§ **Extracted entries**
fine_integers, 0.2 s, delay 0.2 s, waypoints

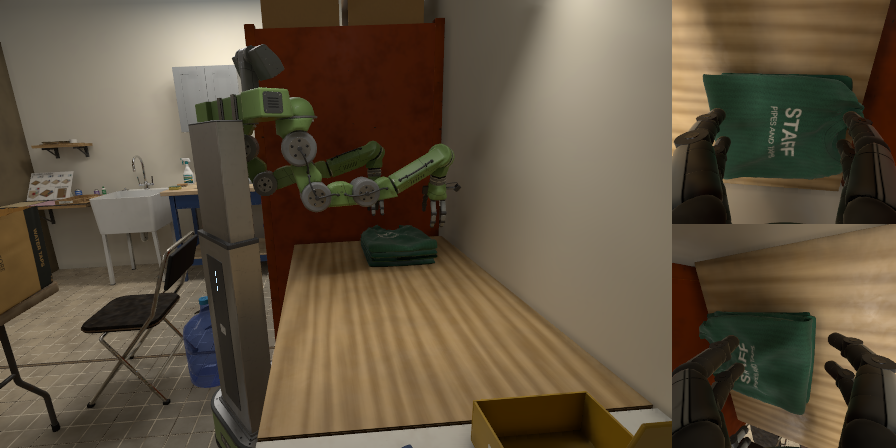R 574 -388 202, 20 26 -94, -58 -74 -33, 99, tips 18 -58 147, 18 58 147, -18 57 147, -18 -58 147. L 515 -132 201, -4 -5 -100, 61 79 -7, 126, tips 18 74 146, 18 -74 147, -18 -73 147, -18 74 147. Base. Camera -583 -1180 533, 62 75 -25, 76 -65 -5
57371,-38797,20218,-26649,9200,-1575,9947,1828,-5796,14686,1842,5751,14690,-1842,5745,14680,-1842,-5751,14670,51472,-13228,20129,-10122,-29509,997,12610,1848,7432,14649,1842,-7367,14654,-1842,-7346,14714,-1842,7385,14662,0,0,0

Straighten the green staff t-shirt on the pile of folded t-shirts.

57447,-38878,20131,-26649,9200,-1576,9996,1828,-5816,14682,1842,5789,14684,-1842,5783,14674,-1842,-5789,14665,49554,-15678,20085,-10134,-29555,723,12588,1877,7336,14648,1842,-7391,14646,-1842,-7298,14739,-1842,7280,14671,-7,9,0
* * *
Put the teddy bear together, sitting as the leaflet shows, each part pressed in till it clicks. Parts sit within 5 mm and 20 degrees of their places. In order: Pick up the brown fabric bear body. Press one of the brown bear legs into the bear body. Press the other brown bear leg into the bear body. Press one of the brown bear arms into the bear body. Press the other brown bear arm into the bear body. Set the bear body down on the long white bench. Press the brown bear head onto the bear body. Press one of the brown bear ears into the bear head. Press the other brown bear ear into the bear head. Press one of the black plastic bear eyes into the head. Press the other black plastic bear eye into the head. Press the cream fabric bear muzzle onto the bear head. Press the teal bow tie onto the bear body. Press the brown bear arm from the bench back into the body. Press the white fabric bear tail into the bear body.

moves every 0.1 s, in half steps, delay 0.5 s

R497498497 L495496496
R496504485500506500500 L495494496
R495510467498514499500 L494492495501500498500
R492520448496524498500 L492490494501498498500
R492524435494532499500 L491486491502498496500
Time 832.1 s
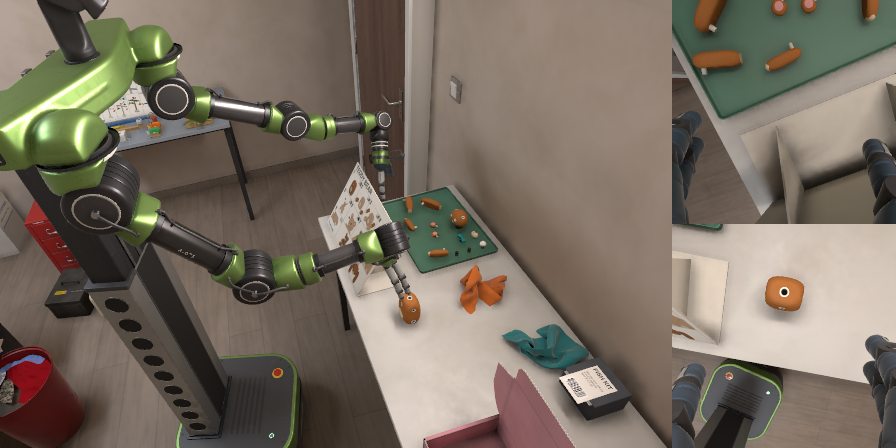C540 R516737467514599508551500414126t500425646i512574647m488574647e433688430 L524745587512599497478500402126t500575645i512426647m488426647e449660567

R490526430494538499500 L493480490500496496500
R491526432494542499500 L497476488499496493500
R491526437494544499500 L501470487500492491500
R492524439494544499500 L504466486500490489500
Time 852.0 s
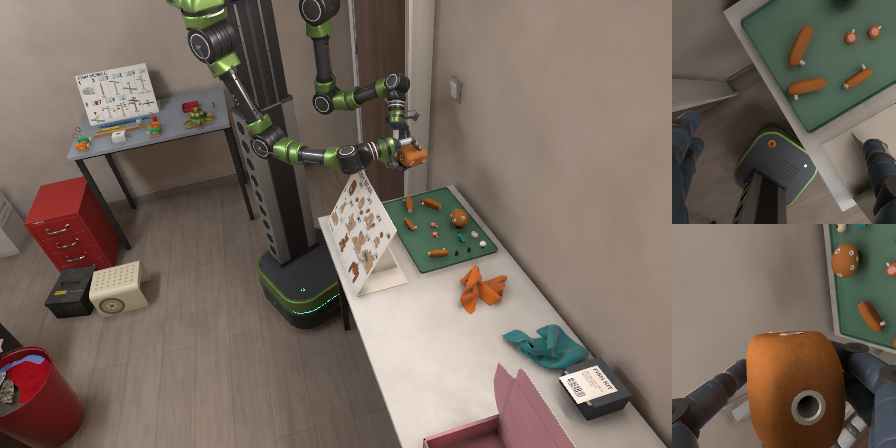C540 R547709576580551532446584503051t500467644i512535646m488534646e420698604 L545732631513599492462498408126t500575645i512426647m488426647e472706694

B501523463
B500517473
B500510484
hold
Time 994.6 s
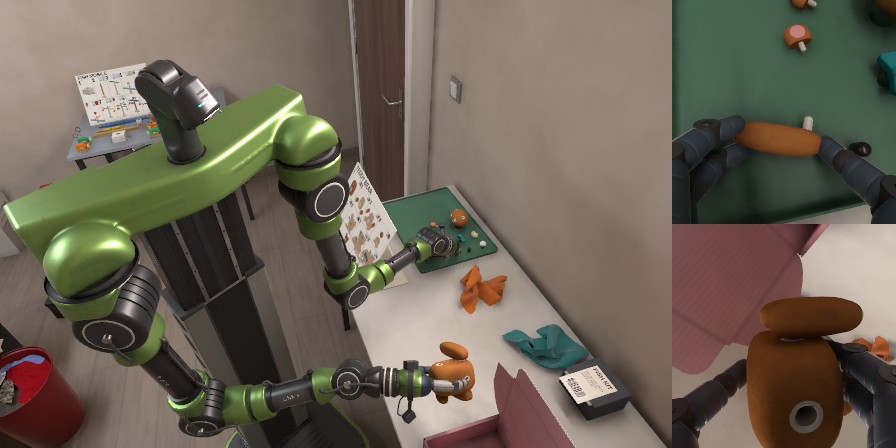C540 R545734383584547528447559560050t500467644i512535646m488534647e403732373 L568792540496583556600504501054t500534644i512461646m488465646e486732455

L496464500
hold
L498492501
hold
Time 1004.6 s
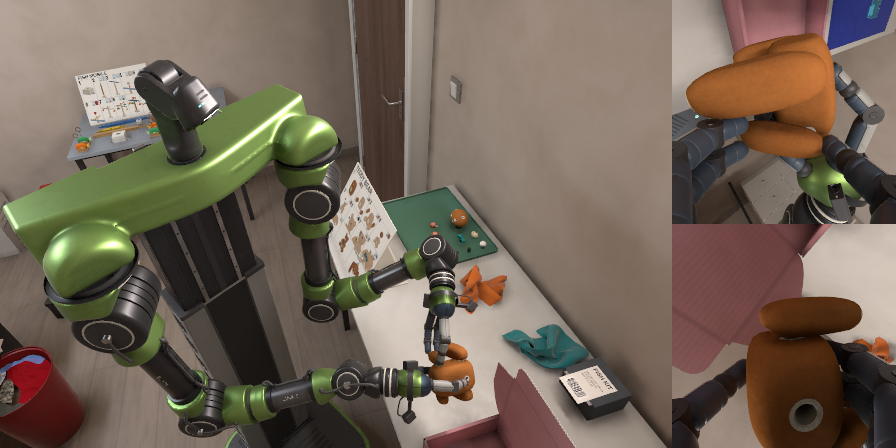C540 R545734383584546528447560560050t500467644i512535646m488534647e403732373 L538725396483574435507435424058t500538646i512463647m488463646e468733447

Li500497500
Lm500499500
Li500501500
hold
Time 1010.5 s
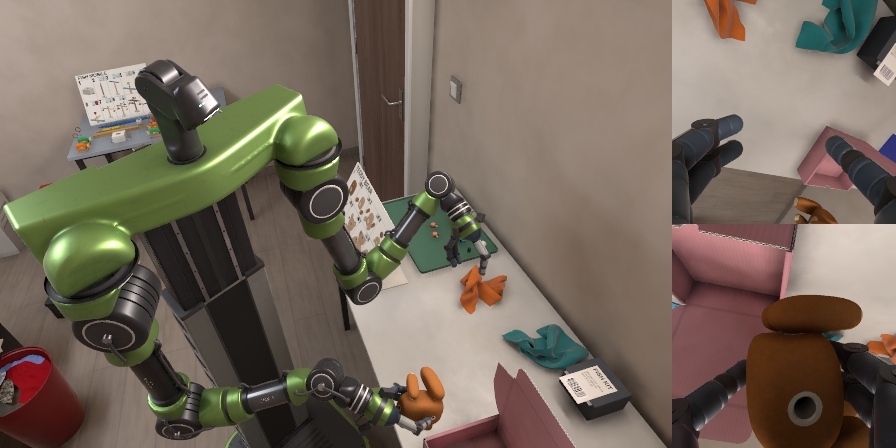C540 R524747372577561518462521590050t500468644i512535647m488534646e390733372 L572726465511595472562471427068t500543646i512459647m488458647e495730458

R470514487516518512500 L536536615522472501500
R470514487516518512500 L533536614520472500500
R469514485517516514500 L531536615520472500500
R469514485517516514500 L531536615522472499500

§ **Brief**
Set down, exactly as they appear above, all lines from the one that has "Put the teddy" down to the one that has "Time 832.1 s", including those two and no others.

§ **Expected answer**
Put the teddy bear together, sitting as the leaflet shows, each part pressed in till it clicks. Parts sit within 5 mm and 20 degrees of their places. In order: Pick up the brown fabric bear body. Press one of the brown bear legs into the bear body. Press the other brown bear leg into the bear body. Press one of the brown bear arms into the bear body. Press the other brown bear arm into the bear body. Set the bear body down on the long white bench. Press the brown bear head onto the bear body. Press one of the brown bear ears into the bear head. Press the other brown bear ear into the bear head. Press one of the black plastic bear eyes into the head. Press the other black plastic bear eye into the head. Press the cream fabric bear muzzle onto the bear head. Press the teal bow tie onto the bear body. Press the brown bear arm from the bench back into the body. Press the white fabric bear tail into the bear body.

moves every 0.1 s, in half steps, delay 0.5 s

R497498497 L495496496
R496504485500506500500 L495494496
R495510467498514499500 L494492495501500498500
R492520448496524498500 L492490494501498498500
R492524435494532499500 L491486491502498496500
Time 832.1 s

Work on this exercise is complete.